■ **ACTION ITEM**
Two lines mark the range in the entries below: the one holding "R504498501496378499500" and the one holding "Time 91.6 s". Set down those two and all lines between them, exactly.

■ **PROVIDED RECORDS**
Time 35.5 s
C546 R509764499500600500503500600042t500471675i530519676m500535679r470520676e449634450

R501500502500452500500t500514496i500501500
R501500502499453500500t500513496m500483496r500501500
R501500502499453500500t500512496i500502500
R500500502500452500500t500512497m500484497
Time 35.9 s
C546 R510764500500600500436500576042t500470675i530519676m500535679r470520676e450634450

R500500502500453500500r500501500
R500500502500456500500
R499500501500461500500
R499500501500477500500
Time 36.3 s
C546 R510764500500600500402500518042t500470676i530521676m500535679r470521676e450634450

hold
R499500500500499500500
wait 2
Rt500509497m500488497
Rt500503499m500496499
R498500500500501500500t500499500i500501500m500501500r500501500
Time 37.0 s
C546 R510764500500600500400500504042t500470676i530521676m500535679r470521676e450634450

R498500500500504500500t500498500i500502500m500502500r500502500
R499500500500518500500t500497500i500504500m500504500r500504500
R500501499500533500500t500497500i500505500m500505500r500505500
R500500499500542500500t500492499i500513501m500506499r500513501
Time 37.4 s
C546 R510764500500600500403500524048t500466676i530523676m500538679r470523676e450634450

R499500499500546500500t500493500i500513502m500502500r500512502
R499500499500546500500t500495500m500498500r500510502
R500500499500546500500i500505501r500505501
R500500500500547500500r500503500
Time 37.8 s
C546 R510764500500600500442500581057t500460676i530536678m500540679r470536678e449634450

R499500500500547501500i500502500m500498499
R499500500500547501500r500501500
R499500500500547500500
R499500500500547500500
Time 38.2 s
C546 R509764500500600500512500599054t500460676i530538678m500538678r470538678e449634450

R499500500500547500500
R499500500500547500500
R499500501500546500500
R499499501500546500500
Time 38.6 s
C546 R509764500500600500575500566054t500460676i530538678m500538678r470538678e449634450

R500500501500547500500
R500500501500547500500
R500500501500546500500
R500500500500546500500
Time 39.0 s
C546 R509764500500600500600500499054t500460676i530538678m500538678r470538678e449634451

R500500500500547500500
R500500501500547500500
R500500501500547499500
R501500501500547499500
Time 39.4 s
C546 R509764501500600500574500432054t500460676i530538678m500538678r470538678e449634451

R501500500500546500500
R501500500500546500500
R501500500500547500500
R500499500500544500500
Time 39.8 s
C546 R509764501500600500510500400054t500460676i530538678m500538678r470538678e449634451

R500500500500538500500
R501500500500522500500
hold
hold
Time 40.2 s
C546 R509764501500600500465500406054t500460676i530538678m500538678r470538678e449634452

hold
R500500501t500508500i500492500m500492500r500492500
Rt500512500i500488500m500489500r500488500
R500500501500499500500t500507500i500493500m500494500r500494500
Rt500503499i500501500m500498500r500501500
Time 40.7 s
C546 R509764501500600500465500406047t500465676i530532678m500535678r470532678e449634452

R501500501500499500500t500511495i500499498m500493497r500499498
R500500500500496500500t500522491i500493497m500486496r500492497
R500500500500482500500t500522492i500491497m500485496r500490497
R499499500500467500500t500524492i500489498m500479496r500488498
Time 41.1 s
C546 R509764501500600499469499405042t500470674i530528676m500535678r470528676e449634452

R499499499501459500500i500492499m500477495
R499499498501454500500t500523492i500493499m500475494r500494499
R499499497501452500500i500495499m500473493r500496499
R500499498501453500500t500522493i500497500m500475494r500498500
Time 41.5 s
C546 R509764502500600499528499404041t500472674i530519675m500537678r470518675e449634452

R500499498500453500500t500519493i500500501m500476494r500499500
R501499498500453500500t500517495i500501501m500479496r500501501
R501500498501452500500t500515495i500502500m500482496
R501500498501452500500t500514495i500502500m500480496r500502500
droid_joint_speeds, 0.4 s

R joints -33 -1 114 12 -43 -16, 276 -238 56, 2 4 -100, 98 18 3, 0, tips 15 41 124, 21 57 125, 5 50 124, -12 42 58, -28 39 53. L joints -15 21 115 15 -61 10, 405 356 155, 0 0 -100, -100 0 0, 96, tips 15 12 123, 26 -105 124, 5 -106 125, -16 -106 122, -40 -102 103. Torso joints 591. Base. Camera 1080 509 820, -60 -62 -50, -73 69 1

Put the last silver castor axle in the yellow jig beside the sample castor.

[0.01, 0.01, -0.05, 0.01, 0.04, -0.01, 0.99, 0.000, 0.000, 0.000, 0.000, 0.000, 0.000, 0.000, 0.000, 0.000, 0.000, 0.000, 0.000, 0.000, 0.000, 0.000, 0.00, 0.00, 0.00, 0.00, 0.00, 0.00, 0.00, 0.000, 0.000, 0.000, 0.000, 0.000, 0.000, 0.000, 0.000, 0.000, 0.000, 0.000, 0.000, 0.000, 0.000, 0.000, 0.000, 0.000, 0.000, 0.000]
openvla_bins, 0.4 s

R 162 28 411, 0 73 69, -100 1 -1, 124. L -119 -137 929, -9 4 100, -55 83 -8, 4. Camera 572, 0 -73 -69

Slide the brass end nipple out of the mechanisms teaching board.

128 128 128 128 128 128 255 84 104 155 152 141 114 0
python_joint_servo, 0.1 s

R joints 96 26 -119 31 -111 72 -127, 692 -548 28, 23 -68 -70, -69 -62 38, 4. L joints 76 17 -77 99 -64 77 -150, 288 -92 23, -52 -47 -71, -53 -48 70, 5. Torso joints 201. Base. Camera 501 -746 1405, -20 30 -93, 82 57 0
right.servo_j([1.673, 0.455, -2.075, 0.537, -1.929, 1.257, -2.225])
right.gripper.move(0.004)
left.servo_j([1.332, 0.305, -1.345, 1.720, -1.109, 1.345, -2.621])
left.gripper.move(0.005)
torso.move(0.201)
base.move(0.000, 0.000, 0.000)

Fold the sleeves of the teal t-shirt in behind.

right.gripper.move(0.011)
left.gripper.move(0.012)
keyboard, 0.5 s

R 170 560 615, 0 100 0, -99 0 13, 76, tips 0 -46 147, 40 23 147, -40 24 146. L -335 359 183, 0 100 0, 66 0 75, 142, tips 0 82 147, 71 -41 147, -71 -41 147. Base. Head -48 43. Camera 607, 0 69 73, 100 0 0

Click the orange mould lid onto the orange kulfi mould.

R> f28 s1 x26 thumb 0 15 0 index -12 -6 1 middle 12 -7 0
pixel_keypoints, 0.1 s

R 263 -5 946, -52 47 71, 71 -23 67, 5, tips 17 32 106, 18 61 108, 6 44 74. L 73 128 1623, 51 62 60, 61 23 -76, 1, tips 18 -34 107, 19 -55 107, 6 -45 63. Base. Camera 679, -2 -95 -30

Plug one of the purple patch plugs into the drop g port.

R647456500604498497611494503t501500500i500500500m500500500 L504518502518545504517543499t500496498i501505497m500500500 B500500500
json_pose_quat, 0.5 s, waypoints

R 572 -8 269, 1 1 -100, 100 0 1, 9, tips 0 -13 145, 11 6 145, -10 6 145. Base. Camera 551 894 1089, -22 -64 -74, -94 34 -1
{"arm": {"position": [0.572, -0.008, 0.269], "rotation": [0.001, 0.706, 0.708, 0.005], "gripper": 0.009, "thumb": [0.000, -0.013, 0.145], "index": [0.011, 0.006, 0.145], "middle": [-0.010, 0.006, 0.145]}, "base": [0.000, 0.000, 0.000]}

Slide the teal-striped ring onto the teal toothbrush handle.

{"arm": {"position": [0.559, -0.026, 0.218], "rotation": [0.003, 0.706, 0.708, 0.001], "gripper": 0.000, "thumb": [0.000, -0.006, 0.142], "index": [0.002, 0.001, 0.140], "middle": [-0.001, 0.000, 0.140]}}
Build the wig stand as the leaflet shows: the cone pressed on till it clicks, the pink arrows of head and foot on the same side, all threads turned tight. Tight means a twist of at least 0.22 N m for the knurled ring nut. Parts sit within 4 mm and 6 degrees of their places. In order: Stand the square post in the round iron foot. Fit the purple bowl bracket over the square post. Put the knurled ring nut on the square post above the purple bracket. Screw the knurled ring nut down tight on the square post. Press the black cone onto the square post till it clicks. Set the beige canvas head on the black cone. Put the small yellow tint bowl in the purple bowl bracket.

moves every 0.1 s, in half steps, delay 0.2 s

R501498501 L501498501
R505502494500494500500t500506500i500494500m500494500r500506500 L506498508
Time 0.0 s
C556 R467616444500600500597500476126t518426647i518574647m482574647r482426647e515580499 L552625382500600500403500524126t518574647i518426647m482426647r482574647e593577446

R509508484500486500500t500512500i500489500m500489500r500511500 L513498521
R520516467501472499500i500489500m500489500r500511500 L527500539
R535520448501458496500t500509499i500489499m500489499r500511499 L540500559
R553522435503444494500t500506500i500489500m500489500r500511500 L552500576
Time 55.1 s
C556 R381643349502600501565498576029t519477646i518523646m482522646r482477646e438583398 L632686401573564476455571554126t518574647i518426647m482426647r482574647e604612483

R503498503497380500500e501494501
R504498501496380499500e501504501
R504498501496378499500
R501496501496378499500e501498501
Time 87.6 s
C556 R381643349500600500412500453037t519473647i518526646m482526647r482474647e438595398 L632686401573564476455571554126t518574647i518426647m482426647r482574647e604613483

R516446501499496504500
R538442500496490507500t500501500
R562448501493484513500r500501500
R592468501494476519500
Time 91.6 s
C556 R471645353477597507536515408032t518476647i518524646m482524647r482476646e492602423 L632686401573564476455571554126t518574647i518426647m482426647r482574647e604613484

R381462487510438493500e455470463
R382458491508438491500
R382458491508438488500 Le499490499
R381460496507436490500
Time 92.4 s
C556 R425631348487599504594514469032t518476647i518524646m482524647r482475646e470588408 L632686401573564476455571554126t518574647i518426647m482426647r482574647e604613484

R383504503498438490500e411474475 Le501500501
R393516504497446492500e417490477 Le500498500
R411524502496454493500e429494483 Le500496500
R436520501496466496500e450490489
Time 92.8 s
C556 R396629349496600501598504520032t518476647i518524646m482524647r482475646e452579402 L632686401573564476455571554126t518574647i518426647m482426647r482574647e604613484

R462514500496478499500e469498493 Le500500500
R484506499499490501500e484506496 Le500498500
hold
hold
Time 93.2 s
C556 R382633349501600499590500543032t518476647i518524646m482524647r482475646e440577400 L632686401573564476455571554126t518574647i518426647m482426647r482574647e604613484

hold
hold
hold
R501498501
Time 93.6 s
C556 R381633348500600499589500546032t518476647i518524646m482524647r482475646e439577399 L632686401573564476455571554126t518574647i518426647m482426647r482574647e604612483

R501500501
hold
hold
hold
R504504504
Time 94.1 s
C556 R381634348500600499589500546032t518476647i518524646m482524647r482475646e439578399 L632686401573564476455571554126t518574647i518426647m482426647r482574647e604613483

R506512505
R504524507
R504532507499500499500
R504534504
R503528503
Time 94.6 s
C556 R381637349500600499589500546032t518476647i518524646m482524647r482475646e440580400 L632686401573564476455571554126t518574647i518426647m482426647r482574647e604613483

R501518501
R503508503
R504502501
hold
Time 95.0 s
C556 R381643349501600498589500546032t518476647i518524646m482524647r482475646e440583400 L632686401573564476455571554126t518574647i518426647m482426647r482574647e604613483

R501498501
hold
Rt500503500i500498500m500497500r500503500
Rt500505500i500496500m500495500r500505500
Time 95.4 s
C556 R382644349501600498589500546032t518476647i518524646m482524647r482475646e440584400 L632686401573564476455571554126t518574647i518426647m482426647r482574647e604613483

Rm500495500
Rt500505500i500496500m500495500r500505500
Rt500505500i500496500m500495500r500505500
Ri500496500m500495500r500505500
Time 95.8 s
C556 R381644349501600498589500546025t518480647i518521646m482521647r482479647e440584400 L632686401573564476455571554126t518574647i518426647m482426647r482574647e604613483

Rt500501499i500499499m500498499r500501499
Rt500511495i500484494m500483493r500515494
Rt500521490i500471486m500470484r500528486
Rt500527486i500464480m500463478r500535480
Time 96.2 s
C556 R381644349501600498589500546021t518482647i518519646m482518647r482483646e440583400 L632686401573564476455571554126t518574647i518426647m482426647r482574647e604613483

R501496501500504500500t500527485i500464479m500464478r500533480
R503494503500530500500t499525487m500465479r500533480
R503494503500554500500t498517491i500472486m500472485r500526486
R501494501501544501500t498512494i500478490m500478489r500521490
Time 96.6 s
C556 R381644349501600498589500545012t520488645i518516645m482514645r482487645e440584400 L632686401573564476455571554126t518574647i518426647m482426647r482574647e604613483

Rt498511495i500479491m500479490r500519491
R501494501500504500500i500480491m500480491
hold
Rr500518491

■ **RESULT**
R504498501496378499500
R501496501496378499500e501498501
Time 87.6 s
C556 R381643349500600500412500453037t519473647i518526646m482526647r482474647e438595398 L632686401573564476455571554126t518574647i518426647m482426647r482574647e604613483

R516446501499496504500
R538442500496490507500t500501500
R562448501493484513500r500501500
R592468501494476519500
Time 91.6 s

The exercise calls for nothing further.